I've been working on The Jonathan Chronicles since 1995, off and on. I tried to give myself a deadline by locking the action of the first installment in 1998 ... so that didn't help much.

But I'm not really self-identified as a Writer, so much; rather, this one story is the story I tell myself. Whenever my mind is idle, such as during the hour I spend driving to and from work, I'm visiting my characters and experiencing the emotions of their lives. In a way, it's a perpetual, self-generated bedtime story.

I keep the faith that I'll eventually get this all written down because this story is now at least as real to me as my own life is, and I can't bear the thought that these people will only ever exist in my head. I want to help them out into the world and share them. Trying to pull it out of myself and into written form is what I do with the little unassigned time I have. I will always have a purpose in my life, because even if I have nothing else, I'll need to get this done.
And one day, you will get it done. It will happen. I have faith.
I keep the faith by never deleting any story, no matter how crappy I think it is, and by going back and writing just a little bit more, or fixing a thing. Sooner or later that way I finish some story or other. I'm not trying to be published anywhere other than my site any more - that helps me keep going too, and so does writing the stories I need to tell, whether or not I think that anyone else ever will want to read them or like them if they do.

I'm glad that you're keeping the faith, and I wish you good fortune with your writing and publishing. :-)
I'm with michelel72 to an extent. The Great American Novel, in it's 3rd complete retelling (which itself began in 1997- kinda' sad to see that written that down), is the story I used to play through when I had free time or was by myself in the car, etc. I, however, totally self-identify as a writer... who hasn't written anything complete since 1998 or so... Can you even be called a writer when you have to output to speak of for 6 years?

In my only-recent defense, I have a 1 year old. That accounts for about 2 years of non-productivity (pregnancy and I did not get along). The remaining 4 years of writer inactivity I blame on my husband. I had plenty of me time to write before him. And, I was just angsty enough to write dark poetry and character pieces. The GAN stopped production when we started dating, in part because I couldn't access the darker place I had been writing from. Silly happiness! Keeping a writer down!

So, you ask how to keep the faith as a writer. I'm not sure how I do it. I mean, as I stated earlier, I still self-identify as a writer. And someday, I will finish the masterwork and see how much rejection I can withstand over it. I periodically think about writing even just a small piece to stay sharp, but time gets away from me and nothing gets put to paper. I have even ocassionally resorted to rereading my old (gasp!) fanfiction pieces, trying to find the inspiration that used to drive me to sometimes crank out a piece a week.

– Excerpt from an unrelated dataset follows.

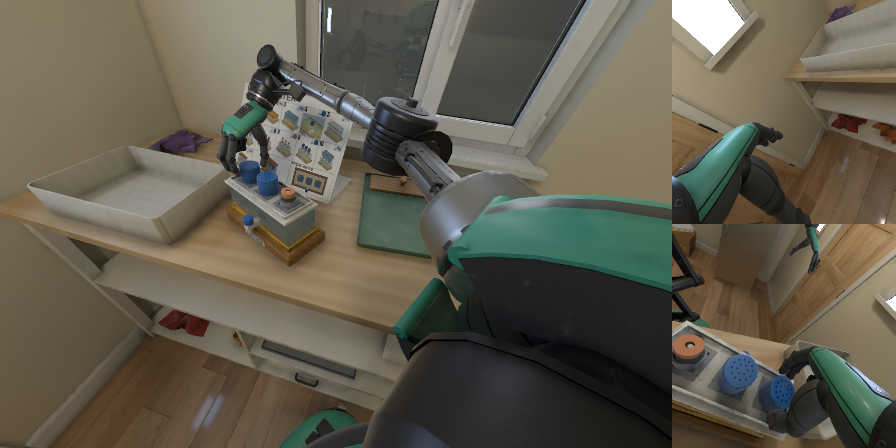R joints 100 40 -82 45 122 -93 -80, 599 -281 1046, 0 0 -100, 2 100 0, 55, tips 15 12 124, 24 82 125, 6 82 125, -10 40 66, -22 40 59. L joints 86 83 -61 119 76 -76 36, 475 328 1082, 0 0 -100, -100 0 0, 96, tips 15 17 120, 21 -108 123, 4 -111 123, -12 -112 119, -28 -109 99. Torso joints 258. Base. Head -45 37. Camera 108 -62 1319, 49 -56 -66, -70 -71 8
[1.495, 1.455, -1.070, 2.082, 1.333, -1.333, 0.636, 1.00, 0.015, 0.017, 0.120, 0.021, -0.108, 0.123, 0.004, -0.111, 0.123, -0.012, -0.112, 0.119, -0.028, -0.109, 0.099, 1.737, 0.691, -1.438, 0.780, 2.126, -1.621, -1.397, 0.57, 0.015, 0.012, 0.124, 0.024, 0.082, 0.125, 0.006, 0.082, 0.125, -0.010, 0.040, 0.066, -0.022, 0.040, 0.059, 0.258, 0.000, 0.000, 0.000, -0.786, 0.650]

Pieces that I am still basically proud of, even if they tend toward the Mary Sue or slash, just because they had a tone or structure I liked. Which was what I ultimately wrote them for- practice. Oh, and the instant audience on the message boards.

I guess that is what keeps me going. I had an audience once. And I still look back fondly on what I've written. So I'm a writer that produces absolutely nothing- now.
I do self-identify as a writer (among other things), and if I'm a writer, then I'd better write.

This line struck me as a self-identifying writer who really hasn't written (well, not any fiction, anyway) in quite a while. It's time to remedy that. Thanks.